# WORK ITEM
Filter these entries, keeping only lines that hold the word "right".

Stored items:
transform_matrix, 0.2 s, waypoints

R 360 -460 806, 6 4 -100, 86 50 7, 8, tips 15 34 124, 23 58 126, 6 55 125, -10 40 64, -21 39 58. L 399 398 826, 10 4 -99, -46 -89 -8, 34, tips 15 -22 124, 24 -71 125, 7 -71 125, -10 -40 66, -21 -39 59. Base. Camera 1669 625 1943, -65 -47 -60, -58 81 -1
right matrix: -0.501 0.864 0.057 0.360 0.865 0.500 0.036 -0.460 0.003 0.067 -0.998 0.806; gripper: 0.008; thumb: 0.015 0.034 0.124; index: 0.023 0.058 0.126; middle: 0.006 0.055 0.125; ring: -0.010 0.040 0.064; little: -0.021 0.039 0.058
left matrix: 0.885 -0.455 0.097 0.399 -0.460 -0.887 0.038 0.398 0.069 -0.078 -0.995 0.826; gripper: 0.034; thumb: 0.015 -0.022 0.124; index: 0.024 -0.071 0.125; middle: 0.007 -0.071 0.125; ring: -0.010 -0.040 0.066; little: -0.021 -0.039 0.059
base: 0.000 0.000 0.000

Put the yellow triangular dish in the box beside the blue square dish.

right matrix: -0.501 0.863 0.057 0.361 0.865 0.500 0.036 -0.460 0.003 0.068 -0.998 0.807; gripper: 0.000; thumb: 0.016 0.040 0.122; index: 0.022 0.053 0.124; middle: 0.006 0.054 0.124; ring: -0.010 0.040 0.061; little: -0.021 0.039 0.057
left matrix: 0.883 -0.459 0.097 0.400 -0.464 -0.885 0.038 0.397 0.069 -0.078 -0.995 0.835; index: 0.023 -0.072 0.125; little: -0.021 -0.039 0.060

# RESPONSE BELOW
right matrix: -0.501 0.864 0.057 0.360 0.865 0.500 0.036 -0.460 0.003 0.067 -0.998 0.806; gripper: 0.008; thumb: 0.015 0.034 0.124; index: 0.023 0.058 0.126; middle: 0.006 0.055 0.125; ring: -0.010 0.040 0.064; little: -0.021 0.039 0.058
right matrix: -0.501 0.863 0.057 0.361 0.865 0.500 0.036 -0.460 0.003 0.068 -0.998 0.807; gripper: 0.000; thumb: 0.016 0.040 0.122; index: 0.022 0.053 0.124; middle: 0.006 0.054 0.124; ring: -0.010 0.040 0.061; little: -0.021 0.039 0.057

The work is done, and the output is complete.